Die gesetzliche Prüfpflicht zur Besetzung freier Arbeitsplätze mit schwerbehinderten Menschen trifft alle Arbeitgeber, nicht nur die des öffentlichen Dienstes. Ein abgelehnter schwerbehinderter Bewerber kann sich darauf berufen, dass die Verletzung dieser Pflicht seine Benachteiligung wegen der Behinderung vermuten lasse.

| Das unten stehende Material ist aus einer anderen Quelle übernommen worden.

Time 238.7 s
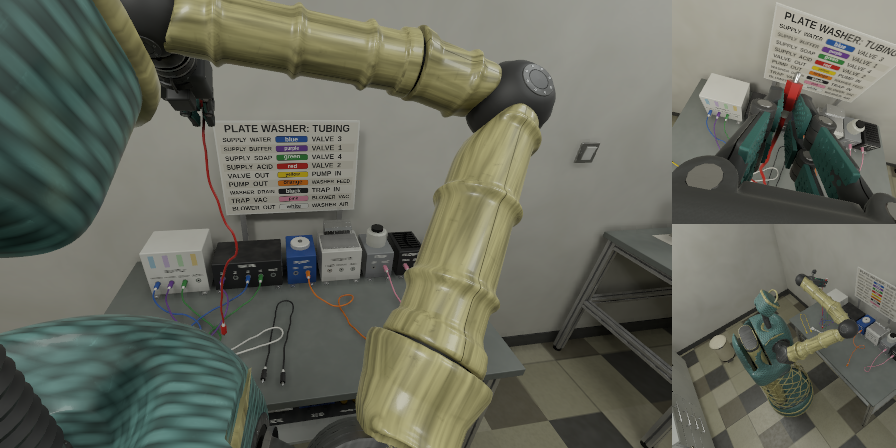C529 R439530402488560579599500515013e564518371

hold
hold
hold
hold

Zur Bedeutung des Wortes „unverzüglich“ bei fristloser Kündigung eines Schwerbehinderten

Zur Bedeutung des Wortes „unverzüglich“ bei fristloser Kündigung eines Schwerbehinderten

Kernfrage

Kündigungen von schwerbehinderten Arbeitnehmern sind nur wirksam, wenn die Zustimmung des Integrationsamtes vorliegt. Bei fristlosen Kündigungen, die innerhalb von zwei Wochen nach Kenntnis vom fristlosen Kündigungsgrund ausgesprochen sein müssen, reicht es aus, wenn der Antrag auf Zustimmung zur fristlosen Kündigung innerhalb der zwei Wochen beim Integrationsamt eingeht. Stimmt das Amt zu, sieht das Gesetz vor, dass die Kündigung gegenüber dem Schwerbehinderten unverzüglich nach Erhalt der Zustimmung erfolgen muss. Das Arbeitsgericht Oberhausen hatte nun darüber zu entscheiden, was „unverzüglich“ in diesem Zusammenhang bedeutet.

Sachverhalt

Der schwerbehinderte Kläger hatte bei seinem Arbeitgeber Geld veruntreut. Als dies bekannt wurde, beantragte der Arbeitgeber die für eine wirksame fristlose Kündigung erforderliche Zustimmung des Integrationsamtes. Die Zustimmung wurde auch erteilt, allerdings mehr als zwei Wochen nach Kenntniserlangung des Arbeitgebers vom außerordentlichen Kündigungsgrund. Der Arbeitgeber kündigte am Tag nach Erhalt der Zustimmung des Integrationsamtes das Arbeitsverhältnis fristlos. Die hiergegen gerichtete Kündigungsschutzklage hatte keinen Erfolg.

Entscheidung

Mit seiner Kündigungsschutzklage hatte der Kläger geltend gemacht, die fristlose Kündigung sei verfristet, insbesondere sei sie nicht unverzüglich nach Erteilung der Zustimmung des Integrationsamtes erfolgt. Das Arbeitsgericht urteilte jedoch, dass es ausreichend sei, wenn innerhalb von zwei Wochen nach Kenntnis des Kündigungsgrundes die Zustimmung zur fristlosen Kündigung beim Integrationsamt beantragt sei; im Übrigen sei die Kündigung auch unverzüglich nach Erhalt der Zustimmung erfolgt. Ein Tag Verzögerung sei insoweit unschädlich.

Konsequenz

Die Entscheidung überrascht im Ergebnis nicht, sie zeigt aber, dass bei fristlosen Kündigungen Schwerbehinderter stets unmittelbarer Handlungsbedarf besteht. Die Betonung, dass ein Tag Verzögerung unschädlich sei, lässt darauf schließen, dass eine andere Entscheidung möglich gewesen wäre, wenn eine zwei- oder dreitägige Verzögerung vorgelegen hätte.